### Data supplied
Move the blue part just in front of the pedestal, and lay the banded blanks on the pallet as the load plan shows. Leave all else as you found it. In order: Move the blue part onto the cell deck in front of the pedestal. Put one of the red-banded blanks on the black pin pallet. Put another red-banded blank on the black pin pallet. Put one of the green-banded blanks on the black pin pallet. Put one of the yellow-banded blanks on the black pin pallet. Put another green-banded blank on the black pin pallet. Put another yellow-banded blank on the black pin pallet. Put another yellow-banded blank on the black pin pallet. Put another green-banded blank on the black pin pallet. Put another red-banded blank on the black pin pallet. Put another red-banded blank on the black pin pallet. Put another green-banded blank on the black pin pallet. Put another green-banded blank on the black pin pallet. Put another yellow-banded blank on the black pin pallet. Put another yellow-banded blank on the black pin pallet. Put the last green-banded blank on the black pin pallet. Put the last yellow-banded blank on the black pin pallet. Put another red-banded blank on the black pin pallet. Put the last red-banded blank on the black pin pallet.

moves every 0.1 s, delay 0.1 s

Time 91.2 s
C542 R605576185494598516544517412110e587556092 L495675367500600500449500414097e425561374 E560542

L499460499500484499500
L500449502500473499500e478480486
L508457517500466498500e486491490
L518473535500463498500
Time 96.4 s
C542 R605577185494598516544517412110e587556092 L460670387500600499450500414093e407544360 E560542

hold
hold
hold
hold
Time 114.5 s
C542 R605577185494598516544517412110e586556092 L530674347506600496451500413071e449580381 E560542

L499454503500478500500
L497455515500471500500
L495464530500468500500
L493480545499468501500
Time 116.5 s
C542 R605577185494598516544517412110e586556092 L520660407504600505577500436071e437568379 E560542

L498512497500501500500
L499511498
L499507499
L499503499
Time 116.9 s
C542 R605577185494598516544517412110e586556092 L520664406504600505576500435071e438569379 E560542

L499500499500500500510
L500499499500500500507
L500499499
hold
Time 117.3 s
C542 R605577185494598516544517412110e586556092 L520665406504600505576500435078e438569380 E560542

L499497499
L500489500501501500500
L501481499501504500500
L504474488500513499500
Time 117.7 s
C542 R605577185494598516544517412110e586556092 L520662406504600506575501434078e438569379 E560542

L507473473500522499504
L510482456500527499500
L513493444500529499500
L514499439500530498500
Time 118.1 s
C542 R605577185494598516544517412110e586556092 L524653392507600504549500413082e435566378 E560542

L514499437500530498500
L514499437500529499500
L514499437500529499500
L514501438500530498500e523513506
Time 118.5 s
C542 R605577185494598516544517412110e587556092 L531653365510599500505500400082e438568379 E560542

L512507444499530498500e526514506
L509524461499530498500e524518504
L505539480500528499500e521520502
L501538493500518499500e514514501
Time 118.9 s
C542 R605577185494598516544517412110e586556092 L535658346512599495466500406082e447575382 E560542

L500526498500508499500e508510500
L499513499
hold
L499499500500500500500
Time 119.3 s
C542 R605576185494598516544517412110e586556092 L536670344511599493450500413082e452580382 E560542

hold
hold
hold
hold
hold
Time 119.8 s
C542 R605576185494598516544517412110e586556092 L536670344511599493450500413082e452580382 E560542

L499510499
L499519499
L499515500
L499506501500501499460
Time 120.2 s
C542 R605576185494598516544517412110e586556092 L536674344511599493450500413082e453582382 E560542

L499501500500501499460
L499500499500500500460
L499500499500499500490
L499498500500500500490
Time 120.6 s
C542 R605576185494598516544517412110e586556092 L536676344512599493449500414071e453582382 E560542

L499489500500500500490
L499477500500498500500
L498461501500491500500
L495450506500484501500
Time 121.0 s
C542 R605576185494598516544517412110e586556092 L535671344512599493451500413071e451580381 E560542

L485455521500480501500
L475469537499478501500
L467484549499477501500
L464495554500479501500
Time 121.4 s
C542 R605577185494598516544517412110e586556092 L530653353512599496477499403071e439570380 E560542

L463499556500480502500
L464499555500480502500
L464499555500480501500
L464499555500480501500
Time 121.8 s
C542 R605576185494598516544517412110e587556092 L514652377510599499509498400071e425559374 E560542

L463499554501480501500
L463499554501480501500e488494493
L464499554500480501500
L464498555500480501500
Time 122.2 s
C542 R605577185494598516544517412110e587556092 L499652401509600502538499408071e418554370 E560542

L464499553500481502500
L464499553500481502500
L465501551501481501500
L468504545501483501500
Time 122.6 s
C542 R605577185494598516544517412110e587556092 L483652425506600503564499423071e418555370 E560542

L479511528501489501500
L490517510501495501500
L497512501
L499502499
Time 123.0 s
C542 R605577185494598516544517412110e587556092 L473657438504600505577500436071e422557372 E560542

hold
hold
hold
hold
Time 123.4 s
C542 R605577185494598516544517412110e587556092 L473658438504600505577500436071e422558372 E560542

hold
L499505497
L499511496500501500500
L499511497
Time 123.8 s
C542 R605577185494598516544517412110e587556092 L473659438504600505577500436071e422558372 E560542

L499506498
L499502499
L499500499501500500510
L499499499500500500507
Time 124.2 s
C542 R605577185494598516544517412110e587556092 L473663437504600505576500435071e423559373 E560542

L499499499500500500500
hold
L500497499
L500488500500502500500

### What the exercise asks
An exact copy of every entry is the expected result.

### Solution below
Move the blue part just in front of the pedestal, and lay the banded blanks on the pallet as the load plan shows. Leave all else as you found it. In order: Move the blue part onto the cell deck in front of the pedestal. Put one of the red-banded blanks on the black pin pallet. Put another red-banded blank on the black pin pallet. Put one of the green-banded blanks on the black pin pallet. Put one of the yellow-banded blanks on the black pin pallet. Put another green-banded blank on the black pin pallet. Put another yellow-banded blank on the black pin pallet. Put another yellow-banded blank on the black pin pallet. Put another green-banded blank on the black pin pallet. Put another red-banded blank on the black pin pallet. Put another red-banded blank on the black pin pallet. Put another green-banded blank on the black pin pallet. Put another green-banded blank on the black pin pallet. Put another yellow-banded blank on the black pin pallet. Put another yellow-banded blank on the black pin pallet. Put the last green-banded blank on the black pin pallet. Put the last yellow-banded blank on the black pin pallet. Put another red-banded blank on the black pin pallet. Put the last red-banded blank on the black pin pallet.

moves every 0.1 s, delay 0.1 s

Time 91.2 s
C542 R605576185494598516544517412110e587556092 L495675367500600500449500414097e425561374 E560542

L499460499500484499500
L500449502500473499500e478480486
L508457517500466498500e486491490
L518473535500463498500
Time 96.4 s
C542 R605577185494598516544517412110e587556092 L460670387500600499450500414093e407544360 E560542

hold
hold
hold
hold
Time 114.5 s
C542 R605577185494598516544517412110e586556092 L530674347506600496451500413071e449580381 E560542

L499454503500478500500
L497455515500471500500
L495464530500468500500
L493480545499468501500
Time 116.5 s
C542 R605577185494598516544517412110e586556092 L520660407504600505577500436071e437568379 E560542

L498512497500501500500
L499511498
L499507499
L499503499
Time 116.9 s
C542 R605577185494598516544517412110e586556092 L520664406504600505576500435071e438569379 E560542

L499500499500500500510
L500499499500500500507
L500499499
hold
Time 117.3 s
C542 R605577185494598516544517412110e586556092 L520665406504600505576500435078e438569380 E560542

L499497499
L500489500501501500500
L501481499501504500500
L504474488500513499500
Time 117.7 s
C542 R605577185494598516544517412110e586556092 L520662406504600506575501434078e438569379 E560542

L507473473500522499504
L510482456500527499500
L513493444500529499500
L514499439500530498500
Time 118.1 s
C542 R605577185494598516544517412110e586556092 L524653392507600504549500413082e435566378 E560542

L514499437500530498500
L514499437500529499500
L514499437500529499500
L514501438500530498500e523513506
Time 118.5 s
C542 R605577185494598516544517412110e587556092 L531653365510599500505500400082e438568379 E560542

L512507444499530498500e526514506
L509524461499530498500e524518504
L505539480500528499500e521520502
L501538493500518499500e514514501
Time 118.9 s
C542 R605577185494598516544517412110e586556092 L535658346512599495466500406082e447575382 E560542

L500526498500508499500e508510500
L499513499
hold
L499499500500500500500
Time 119.3 s
C542 R605576185494598516544517412110e586556092 L536670344511599493450500413082e452580382 E560542

hold
hold
hold
hold
hold
Time 119.8 s
C542 R605576185494598516544517412110e586556092 L536670344511599493450500413082e452580382 E560542

L499510499
L499519499
L499515500
L499506501500501499460
Time 120.2 s
C542 R605576185494598516544517412110e586556092 L536674344511599493450500413082e453582382 E560542

L499501500500501499460
L499500499500500500460
L499500499500499500490
L499498500500500500490
Time 120.6 s
C542 R605576185494598516544517412110e586556092 L536676344512599493449500414071e453582382 E560542

L499489500500500500490
L499477500500498500500
L498461501500491500500
L495450506500484501500
Time 121.0 s
C542 R605576185494598516544517412110e586556092 L535671344512599493451500413071e451580381 E560542

L485455521500480501500
L475469537499478501500
L467484549499477501500
L464495554500479501500
Time 121.4 s
C542 R605577185494598516544517412110e586556092 L530653353512599496477499403071e439570380 E560542

L463499556500480502500
L464499555500480502500
L464499555500480501500
L464499555500480501500
Time 121.8 s
C542 R605576185494598516544517412110e587556092 L514652377510599499509498400071e425559374 E560542

L463499554501480501500
L463499554501480501500e488494493
L464499554500480501500
L464498555500480501500
Time 122.2 s
C542 R605577185494598516544517412110e587556092 L499652401509600502538499408071e418554370 E560542

L464499553500481502500
L464499553500481502500
L465501551501481501500
L468504545501483501500
Time 122.6 s
C542 R605577185494598516544517412110e587556092 L483652425506600503564499423071e418555370 E560542

L479511528501489501500
L490517510501495501500
L497512501
L499502499
Time 123.0 s
C542 R605577185494598516544517412110e587556092 L473657438504600505577500436071e422557372 E560542

hold
hold
hold
hold
Time 123.4 s
C542 R605577185494598516544517412110e587556092 L473658438504600505577500436071e422558372 E560542

hold
L499505497
L499511496500501500500
L499511497
Time 123.8 s
C542 R605577185494598516544517412110e587556092 L473659438504600505577500436071e422558372 E560542

L499506498
L499502499
L499500499501500500510
L499499499500500500507
Time 124.2 s
C542 R605577185494598516544517412110e587556092 L473663437504600505576500435071e423559373 E560542

L499499499500500500500
hold
L500497499
L500488500500502500500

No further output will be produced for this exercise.